Breakdown: What Tesho Akindele Brings to Orlando City



On Sunday, Orlando City acquired Tesho Akindele in exchange for a total of $150,000 in allocation money. There is little downside to this move, and Akindele checks off important boxes for the Lions. With all the attacking troubles in 2018, Orlando has nothing to lose from this move. 

Akindele is a 26-year-old attacker with 133 MLS games under his belt. The Lions ended the 2018 season with no natural left winger, and the Canadian can fill that void. But, there are likely more reinforcements on the way. 

Playing in James O’Connor’s 3-4-3, Akindele would be a perfect fit playing to the left of Dom Dwyer. He will likely take on a bench role for most of the season, but that all depends on who else Orlando signs. The Calgary native has the skill set to be a force in the league, and that must be why O’Connor and company brought him in. 

Yet, stats don’t lie, and Tesho has regressed almost every year since he joined the league. In his rookie year of 2014, Akindele played in 26 games (18 starts), found the back of the net seven times, and provided three assists to capture MLS Rookie of the Year. In 2016, he matched his rookie total in goals plus assists, scoring six goals and adding four assists in 31 appearances (15 starts). The most worrisome number is that he only made five starts last season. 

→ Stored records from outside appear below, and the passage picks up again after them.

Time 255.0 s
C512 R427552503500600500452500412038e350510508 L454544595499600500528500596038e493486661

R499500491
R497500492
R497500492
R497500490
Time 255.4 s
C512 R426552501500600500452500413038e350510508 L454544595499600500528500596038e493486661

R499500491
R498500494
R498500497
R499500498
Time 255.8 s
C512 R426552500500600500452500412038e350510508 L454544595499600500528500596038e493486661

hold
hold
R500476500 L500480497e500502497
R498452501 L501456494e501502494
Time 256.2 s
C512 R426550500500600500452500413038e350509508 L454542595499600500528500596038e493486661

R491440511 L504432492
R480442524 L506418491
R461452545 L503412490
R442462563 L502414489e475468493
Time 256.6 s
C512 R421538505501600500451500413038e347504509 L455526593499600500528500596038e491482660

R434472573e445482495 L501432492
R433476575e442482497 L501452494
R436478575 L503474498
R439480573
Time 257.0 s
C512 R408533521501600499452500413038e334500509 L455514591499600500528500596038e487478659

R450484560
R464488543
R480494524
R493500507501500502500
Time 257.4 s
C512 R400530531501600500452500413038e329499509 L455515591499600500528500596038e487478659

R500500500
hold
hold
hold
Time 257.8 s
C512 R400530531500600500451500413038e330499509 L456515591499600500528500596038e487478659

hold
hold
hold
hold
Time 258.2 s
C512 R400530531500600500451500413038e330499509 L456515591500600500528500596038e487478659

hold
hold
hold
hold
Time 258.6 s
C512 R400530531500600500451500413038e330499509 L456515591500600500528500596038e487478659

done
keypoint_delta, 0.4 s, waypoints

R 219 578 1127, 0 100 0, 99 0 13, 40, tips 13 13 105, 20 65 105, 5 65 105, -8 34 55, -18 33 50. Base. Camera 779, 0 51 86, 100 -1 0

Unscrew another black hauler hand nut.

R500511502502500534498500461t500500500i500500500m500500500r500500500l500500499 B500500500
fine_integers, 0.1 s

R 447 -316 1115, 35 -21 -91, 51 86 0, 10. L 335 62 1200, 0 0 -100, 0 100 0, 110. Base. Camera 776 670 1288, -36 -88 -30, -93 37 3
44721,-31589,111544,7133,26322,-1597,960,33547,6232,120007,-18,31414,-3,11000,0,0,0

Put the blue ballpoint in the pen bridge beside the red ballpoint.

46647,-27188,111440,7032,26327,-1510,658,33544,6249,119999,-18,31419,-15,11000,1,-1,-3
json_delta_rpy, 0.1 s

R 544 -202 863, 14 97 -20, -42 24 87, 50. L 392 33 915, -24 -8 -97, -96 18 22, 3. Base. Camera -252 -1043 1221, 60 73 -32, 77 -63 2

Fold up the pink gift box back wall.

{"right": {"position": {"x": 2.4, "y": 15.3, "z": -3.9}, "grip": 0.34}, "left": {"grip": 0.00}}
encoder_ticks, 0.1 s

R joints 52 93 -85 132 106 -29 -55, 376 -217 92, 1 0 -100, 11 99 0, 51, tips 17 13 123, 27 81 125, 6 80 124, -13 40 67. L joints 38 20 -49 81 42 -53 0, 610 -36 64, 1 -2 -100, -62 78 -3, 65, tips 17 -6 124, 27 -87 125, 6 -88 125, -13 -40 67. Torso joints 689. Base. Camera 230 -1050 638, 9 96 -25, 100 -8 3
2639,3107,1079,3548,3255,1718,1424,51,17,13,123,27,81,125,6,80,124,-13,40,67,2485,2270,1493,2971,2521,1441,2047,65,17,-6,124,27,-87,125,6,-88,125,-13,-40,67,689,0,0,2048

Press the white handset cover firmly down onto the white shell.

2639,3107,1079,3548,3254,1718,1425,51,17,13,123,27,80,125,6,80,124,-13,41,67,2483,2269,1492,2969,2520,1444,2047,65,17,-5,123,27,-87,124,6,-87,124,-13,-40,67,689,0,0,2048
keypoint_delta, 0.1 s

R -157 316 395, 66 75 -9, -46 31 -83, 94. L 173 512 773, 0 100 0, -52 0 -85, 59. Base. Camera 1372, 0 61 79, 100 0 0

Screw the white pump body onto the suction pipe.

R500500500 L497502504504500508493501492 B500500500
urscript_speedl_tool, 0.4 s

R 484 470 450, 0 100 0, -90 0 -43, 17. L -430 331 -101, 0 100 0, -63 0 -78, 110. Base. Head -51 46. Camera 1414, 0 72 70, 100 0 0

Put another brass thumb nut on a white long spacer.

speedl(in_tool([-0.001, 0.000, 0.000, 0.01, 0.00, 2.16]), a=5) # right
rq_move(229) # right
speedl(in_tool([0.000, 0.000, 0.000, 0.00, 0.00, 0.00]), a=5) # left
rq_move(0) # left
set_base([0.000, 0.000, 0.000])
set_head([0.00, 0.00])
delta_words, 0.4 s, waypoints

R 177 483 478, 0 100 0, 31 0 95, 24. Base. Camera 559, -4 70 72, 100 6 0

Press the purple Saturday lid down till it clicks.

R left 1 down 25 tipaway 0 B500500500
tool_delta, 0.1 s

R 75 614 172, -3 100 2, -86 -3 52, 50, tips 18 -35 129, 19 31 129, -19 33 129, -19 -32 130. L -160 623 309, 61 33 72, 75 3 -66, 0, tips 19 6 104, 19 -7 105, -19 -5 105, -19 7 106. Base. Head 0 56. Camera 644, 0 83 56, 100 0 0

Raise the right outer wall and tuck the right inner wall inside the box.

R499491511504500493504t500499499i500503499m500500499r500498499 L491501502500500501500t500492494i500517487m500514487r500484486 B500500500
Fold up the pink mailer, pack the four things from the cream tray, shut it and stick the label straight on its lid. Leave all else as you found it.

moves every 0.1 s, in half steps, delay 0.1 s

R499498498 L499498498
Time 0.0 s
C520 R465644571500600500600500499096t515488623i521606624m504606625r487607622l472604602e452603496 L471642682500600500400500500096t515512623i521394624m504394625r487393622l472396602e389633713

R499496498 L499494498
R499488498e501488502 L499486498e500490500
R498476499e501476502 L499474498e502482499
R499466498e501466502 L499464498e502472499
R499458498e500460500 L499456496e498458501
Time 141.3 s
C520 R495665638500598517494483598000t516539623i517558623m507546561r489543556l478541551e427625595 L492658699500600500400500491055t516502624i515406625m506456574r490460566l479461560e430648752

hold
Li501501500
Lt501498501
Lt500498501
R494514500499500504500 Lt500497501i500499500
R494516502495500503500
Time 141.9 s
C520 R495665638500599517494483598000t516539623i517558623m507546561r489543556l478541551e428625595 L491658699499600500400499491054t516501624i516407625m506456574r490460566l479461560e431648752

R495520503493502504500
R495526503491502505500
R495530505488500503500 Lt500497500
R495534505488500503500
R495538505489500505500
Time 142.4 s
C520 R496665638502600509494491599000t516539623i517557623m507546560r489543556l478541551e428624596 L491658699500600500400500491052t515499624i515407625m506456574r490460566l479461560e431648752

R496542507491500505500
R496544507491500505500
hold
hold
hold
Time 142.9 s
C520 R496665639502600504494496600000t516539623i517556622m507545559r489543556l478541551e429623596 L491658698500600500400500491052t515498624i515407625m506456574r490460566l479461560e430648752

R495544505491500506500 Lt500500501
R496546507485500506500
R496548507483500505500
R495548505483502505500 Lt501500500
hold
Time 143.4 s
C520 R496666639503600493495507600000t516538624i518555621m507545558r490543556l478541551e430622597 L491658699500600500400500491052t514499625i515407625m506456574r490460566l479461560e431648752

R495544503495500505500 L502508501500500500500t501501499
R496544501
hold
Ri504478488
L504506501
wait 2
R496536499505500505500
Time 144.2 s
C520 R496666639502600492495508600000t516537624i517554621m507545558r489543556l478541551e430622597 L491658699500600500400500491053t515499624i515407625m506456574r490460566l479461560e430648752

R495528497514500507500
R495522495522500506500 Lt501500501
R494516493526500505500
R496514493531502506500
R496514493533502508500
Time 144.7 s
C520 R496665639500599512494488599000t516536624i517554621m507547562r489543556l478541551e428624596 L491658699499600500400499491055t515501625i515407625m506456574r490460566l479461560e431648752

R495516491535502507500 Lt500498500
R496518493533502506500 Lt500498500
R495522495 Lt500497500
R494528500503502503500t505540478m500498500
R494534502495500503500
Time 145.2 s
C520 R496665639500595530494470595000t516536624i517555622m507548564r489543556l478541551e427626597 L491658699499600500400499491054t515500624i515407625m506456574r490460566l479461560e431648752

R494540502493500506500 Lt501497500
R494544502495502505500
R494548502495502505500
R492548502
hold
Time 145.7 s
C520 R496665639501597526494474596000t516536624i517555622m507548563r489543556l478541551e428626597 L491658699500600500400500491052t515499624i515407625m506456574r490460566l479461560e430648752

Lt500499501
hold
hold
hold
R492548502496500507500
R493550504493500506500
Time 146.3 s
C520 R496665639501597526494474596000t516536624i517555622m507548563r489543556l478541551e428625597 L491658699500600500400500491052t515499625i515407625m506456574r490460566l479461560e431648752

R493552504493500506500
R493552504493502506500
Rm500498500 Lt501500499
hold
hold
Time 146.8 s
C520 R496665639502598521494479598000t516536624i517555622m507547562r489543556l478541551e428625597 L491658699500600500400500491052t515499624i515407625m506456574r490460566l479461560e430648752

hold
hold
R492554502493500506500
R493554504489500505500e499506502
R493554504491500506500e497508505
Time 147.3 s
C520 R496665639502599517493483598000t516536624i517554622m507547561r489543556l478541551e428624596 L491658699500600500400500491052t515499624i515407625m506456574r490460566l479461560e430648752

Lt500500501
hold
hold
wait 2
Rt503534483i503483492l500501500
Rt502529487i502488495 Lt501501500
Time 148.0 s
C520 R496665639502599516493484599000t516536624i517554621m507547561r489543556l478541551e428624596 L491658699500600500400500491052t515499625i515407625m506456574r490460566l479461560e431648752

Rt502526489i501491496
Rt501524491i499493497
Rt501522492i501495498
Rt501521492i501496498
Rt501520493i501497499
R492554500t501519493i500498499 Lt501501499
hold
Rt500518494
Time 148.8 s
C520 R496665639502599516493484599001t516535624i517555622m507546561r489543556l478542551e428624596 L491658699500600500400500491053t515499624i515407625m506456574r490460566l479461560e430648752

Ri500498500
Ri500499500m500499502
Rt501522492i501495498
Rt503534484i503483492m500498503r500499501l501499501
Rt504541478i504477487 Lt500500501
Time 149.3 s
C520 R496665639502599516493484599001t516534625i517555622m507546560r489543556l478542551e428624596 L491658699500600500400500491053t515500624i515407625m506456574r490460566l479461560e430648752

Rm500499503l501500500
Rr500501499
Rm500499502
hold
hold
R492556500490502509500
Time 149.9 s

So, while he passes the “eye test,” his numbers do not show anything exceptional. Last season, the Lions took a chance on Stefano Pinho. It was a low-risk, potentially high-reward signing that never paid off. Akindele is in the same boat now. 

Tesho is not a flashy player, and most of his goals are from close range. To get him going, it will be essential to have good link-up play. The combinations between him, Dom, and the midfielders will be vital for Akindele to be successful. When playing on the wing, watch for Tesho to cut inside, play one-twos, and create space for others. 

The Canadian is a project for the Lions. O’Connor will need to mold him into the system and introduce him slowly. There will be a learning curve, but there is little downfall with this move. Worst-case scenario, he is added depth that is more talented than any other forward on the current roster, save for Dwyer. If the plan works out, then Akindele revives his career and takes some goal-scoring pressure off Dwyer’s back. 

This is by no means a solution to Orlando’s attacking problems, but it is a start. This is the type of move Orlando that should be making this off-season. The Lions still need to make many more player transactions, including one or two high-profile players, but Akindele is a good start.